La dissidence ostentatoire de la députée de LaPinière l'a forcé à un compromis un peu gênant. Non seulement, Mme Houda-Pepin ne s'est pas excusée devant le caucus, elle réintègre le comité qui prépare deux projets de loi, un sur les accommodements, l'autre sur la façon de freiner la montée de l'intégrisme (modification de la loi de la DPJ).

Surtout, le PLQ assouplit sa position et serait prêt, le cas échéant, à interdire les signes religieux chez les employés de l'état qui exercent l'autorité, soit les juges, les procureurs de la couronne, les policiers, gardiens de prison..tel que le suggérait le rapport Bouchard-Taylor.

Cet épisode démontre que le chef non-élu au Parlement peut se faire traverser sur une question de principe.

Philippe Couillard n'a pas démontré le flair d'un Jean Charest ou le contrôle que ce dernier exerçait sur son caucus. En neuf ans de pouvoir libéral, zéro voix dissidente, ce qui, au bout du compte, n'est pas nécessairement un signe de santé démocratique.

Dans l'entourage du chef de l'Opposition, on estime qu'il aurait été plus dommageable de perdre la seule députée musulmane à l'Assemblée nationale que de reculer temporairement. Les libéraux ont donc jeté du lest.

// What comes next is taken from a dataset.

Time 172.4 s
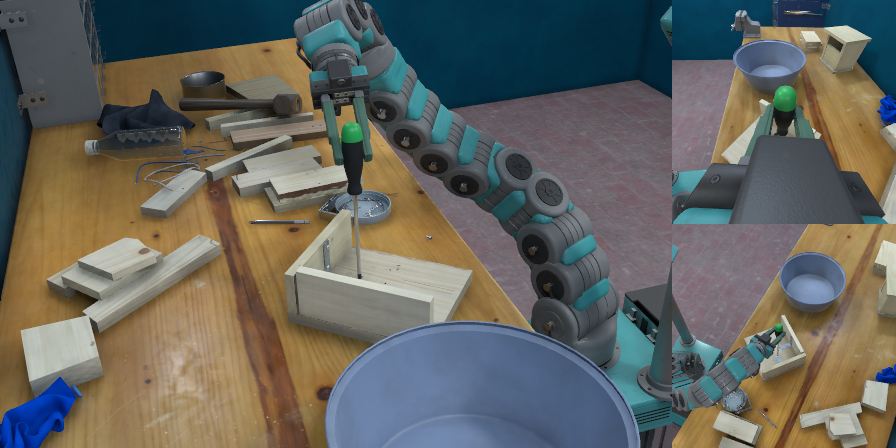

Philippe Couillard a sous-estimé la popularité de la Charte péquiste auprès de l'électorat, hors-Montréal et Québec. Il y a une vingtaine de députés des régions qui sont très heureux que Fatima ait brisé la ligne de parti sur cette question controversée.

Tout en reculant, le chef libéral a imposé deux balises importantes. D'abord l'interdiction des signes religieux visibles doit se faire en respectant les deux Chartes des droits, celle du Québec et celle d'Ottawa.

Deuxièmement, le PLQ demeure opposé farouchement à l'utilisation de la clause dérogatoire, une position qui les distingue de la CAQ.

Le gouvernement Charest avait voulu obliger les fonctionnaires à travailler à visage découvert. Déjà là, cette interdiction avait soulevé des objections de la Commission des droits de la personne qui avait ajouté des critères de sécurité et de communication.

L'obligation de respecter les Chartes dessine donc un corridor juridique très étroit. Au bout du compte, on réalisera peut-être que c'est une voie de garage qui a permis de gagner du temps.

Les députés et candidats libéraux auront, pour leur part, une position plus défendable devant leurs électeurs lors des élections du printemps.

La CAQ, Québec solidaire, et maintenant le PLQ, se rapprochent sur ce que devrait être la Charte des valeurs, pendant que le gouvernement demeure aussi rigide.